Tissue clearing is the replacement of the aqueous medium within cells with a solution that better matches the refractive index of the tissue. Cleared tissue with a surrounding medium of a similar refractive index has higher transparency and less refraction and reflection of light at the surface [1]. Over the past century, several innovative methods have been tested for clearing different types of tissues. Easy to clear tissues, such as brain and heart, are the most common tissue types, while tissues with abundant extracellular matrix, such as tumors, have proven to be difficult [1]. In 2013, Chung et al. pioneered a method involving lipid extraction (CLARITY), which provides exceptionally detailed tomographic data of neural connections within intact or non-sectioned brains [2]. This approach however requires about a week for sample preparation and relies upon special embedding and clearing materials (Table 1) as well as electrophoresis equipment. Conventionally, the two main approaches to clearing are with a solvent or an aqueous medium (Table 1), each of which presents potential drawbacks. Using a solvent means that the tissue needs to be dehydrated first. Unfortunately, tissue shrinkage [3,4] and possibly fluorescence quenching will occur through this process.
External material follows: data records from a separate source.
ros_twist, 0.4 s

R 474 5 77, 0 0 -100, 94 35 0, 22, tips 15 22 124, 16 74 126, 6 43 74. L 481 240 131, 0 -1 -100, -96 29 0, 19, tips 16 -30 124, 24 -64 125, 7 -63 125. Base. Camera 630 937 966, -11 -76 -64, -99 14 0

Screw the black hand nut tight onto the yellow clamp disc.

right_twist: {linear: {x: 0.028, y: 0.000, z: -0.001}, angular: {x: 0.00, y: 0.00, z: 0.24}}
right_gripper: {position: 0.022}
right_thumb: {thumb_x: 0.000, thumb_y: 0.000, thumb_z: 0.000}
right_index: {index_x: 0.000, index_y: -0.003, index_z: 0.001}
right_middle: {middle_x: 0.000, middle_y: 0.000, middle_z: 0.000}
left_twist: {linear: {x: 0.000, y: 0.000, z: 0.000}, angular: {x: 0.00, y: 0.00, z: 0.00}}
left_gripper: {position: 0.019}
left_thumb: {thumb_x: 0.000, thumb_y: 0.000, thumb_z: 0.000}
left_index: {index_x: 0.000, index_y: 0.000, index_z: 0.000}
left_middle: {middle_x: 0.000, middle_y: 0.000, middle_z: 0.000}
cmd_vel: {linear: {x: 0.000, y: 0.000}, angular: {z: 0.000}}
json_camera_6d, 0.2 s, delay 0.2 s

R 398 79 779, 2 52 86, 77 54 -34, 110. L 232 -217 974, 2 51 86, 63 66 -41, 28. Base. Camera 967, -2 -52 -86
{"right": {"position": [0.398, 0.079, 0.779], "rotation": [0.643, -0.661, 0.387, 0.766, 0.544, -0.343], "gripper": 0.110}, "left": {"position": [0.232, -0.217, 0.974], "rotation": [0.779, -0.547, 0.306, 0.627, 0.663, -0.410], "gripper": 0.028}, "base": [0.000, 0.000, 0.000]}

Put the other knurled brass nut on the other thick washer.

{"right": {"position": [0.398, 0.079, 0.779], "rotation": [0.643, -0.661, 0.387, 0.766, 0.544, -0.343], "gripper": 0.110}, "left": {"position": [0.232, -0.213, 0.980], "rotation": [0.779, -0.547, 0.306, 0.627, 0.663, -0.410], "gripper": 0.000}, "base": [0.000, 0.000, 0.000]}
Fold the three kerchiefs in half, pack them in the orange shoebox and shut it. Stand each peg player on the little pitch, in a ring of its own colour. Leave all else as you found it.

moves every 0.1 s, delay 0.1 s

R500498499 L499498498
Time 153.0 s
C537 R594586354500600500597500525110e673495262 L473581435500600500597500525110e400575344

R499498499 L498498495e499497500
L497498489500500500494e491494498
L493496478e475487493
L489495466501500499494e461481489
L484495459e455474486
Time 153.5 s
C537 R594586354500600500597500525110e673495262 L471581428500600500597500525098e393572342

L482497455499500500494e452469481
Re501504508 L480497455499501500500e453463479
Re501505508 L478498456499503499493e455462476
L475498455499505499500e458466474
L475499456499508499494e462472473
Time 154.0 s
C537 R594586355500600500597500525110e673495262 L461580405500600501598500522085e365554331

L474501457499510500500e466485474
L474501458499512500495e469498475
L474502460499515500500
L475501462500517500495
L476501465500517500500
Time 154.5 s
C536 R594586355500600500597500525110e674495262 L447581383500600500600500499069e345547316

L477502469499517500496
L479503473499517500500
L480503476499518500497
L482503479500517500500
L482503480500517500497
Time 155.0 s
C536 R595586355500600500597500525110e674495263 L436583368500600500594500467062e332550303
Clearing with aqueous medium is thought to be much slower and make imaging difficult, but several advances have been made recently.

Table 1:

Currently used methods for tissue tomography

METHOD	TISSUE TESTED	MATERIALS NEEDED	MULTIPLEX CAPABILITY	IMAGING TESTED	IMMUNE MARKERS	DURATION	REFS
CLARITY	Brainm,h; Breast tumorm,h; Breasth; Prostateh	Hydrogel solution with acrylamide and PFA; SDS	Yes	Confocal Open-top light-sheet	CD3	≥8 days	2, 8–11
3DISCO	Mammary glandm; LNm; Spleenm; Lung tumorm	PFA; Clearing solutions with THF, DCM and DBE	Yes	Wide-field fluorescence Confocal Two-photon	MHCII; D11c; CX3CR1	Few hours (small tissues) or ≥1 day (large tissues)	3
iDISCO / DIPCO	Bladder cancerm; FFPE tumor samplesh	Methanol; Clearing solutions with THF, (DCM), and DBE	Not tested	LSFM	LYVE-1	>10days	4,12, 13
C e 3D	LNm; Musclem; Bonem	PFA; Clearing solution of N-methylacetamide with Histodenz™, Triton X-100 and 1-thioglycerol	Yes	Confocal Two-photon	B220; CD3; CD4; CD8; CD11c; CD25; CD44; CD169; LYVE-1	≥7 days	14,15
CUBIC	Various tumorsm; Whole body metastasesm	PFA; Clearing solutions with N-butyldiethanol-amine, Triton X-100, nicotinamide, and antipyrine	Not tested	Confocal; LSFM	Not tested	>3 days	16
	Lung tumorm	PFA; Clearing solutions with quadrol, urea and sucrose		Confocal	Not tested	3 days	17,18
	Various organsh; LNh			Confocal; LSFM	Not tested	>3 days	18,19
SeeDB	Embryom; Brainm; Breast tumorm; Head and neck core needle biopsyh	PFA; Clearing solutions with fructose	Yes	Confocal Two-photon	CD3; CD4; CD8; CD45	3 days	5–7, 20,21
FUnGI	Breast tumorm,h	PFA; Clearing solution with fructose, urea and glycerol	Yes	Confocal Multiphoton	Not tested	3 days	22
Scale derivative	Glioblastomam	PFA; Clearing solution with urea and Triton X-100	Yes	Confocal Two-photon SRS	Not tested	>4 days	23,24

Abbreviations: m (mouse); h (human); DBE (dibenzyl ether); DCM (dichloromethane); FFPE (formalin-fixed paraffin-embedded); LN (lymph node); LSFM (light sheet fluorescence microscopy); PFA (paraformaldehyde); SDS (sodium dodecyl sulphate); SRS (stimulated Raman scattering microscopy); THF (tetrahydrofuran)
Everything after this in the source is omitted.